With regards to measurement, GA4 has a new integration with Consent Mode. This means that advertisers can still model the onsite behavior of users who do not consent to (1st party measurement) cookies being set, based on how consented users have interacted on site - giving marketers the ability to understand in total across consented and unconsented users which products have been viewed, which traffic sources people are coming through, and what content pages they’ve seen - all without the use of cookies which fills a much-needed gap.

With regards to audience building, Google Analytics 4 will in the future integrate with the Privacy Sandbox.

“In light of anticipated third party cookie deprecation, GA4 significantly improves the level of measurement and is able to do so in a privacy-centric way when people haven’t consented, filling a much-needed gap,” explains Crawley.

Powered by AI

With more AI-powered functionalities, GA4 allows advertisers to gain greater visibility of the insights that really matter. A key development is the introduction of an AI prompt feature which flags useful information in the analytics interface to inform future strategy.

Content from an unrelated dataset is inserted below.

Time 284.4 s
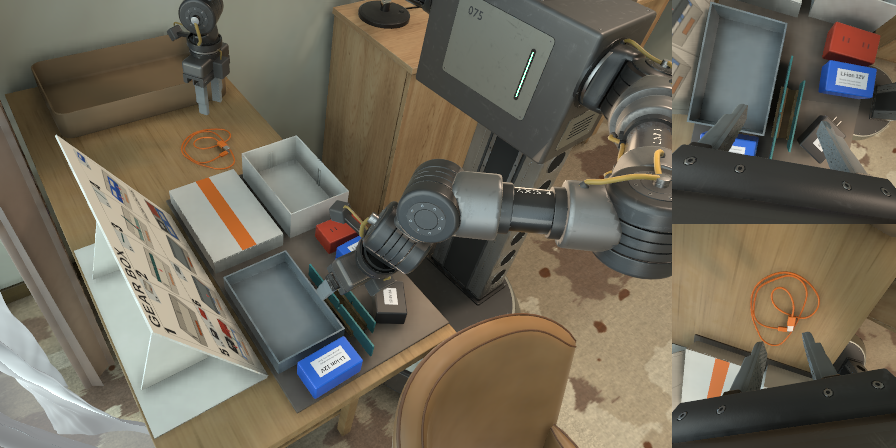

For example, an increase in traffic from a referral or a drop in purchases from paid search.

“Rather than somebody having to dig around in all of the data, and do their own analysis all the time, the AI is able to surface things of interest to the analyst or the users, without them having to search around,” says Crawley. “The benefit of that is that it gives them ideas to look into more by surfacing things that might otherwise be buried in all of their reports. There’s a richer dataset behind the AI and it’s much more visible to the users.”

The predictive audiences feature takes away the fear of the unknown by being able to predict what might come next. GA4 is able to look at the data and the behavior of users who convert to predict who else is likely to transact, likely to churn or likely to spend a certain amount of revenue in the next month, which can then be used to inform advertising. By identifying cohorts most likely to purchase, advertisers are able to adapt messaging.

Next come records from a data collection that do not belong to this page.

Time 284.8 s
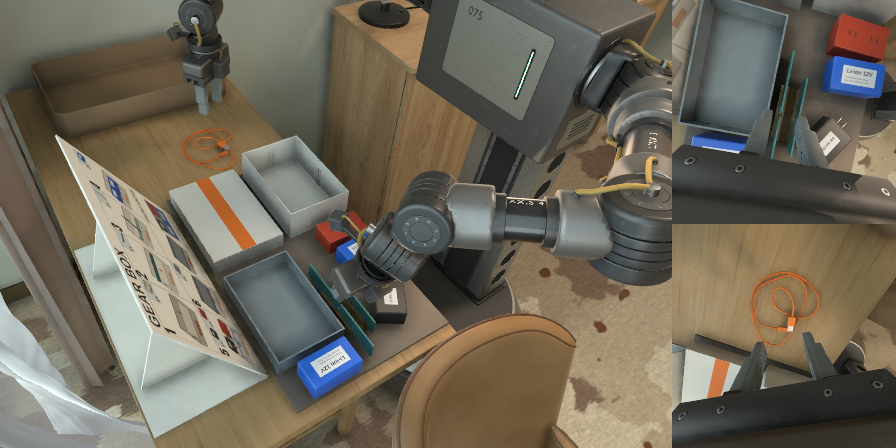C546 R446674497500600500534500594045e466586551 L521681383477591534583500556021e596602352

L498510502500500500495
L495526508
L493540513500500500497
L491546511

“It allows our customers to speak to their customers in a different way, knowing that these people are more or less likely to purchase or churn,” adds Crawley. “This is just purchases at the moment, but in the future it will take into account other conversion types as well.”

One major UK retailer has benefited from using predictive audiences in GA4 to identify its most valuable potential customers to incorporate into an ongoing remarketing plan. Not only has it created significant time savings by removing the manual work of creating rules and new audience lists, but has seen conversion rates with GA4 predictive audiences massively outperform some of its traditional audience targeting tactics - resulting in a 9.12% lower CPA, 22.2% higher conversion rate, and 17.3% more post-click sales.

Saving time, maximizing revenue

With bigger datasets, more automation and measurement opportunities, by letting the tools handle the basics, there’s a time saving benefit for advertisers too - giving them more flexibility to focus on more advanced things that will make a difference.

“Instinctively you might think that implementing any new tool will require a heavy internal lift, but the beauty of GA4 is that it’s easy to implement in the first place,” says Crawley. “Depending on your existing set up it may not need any development resource to implement, but it does require kickstarting the migration to GA4 now to ensure you don’t risk losing access to your analytics data.”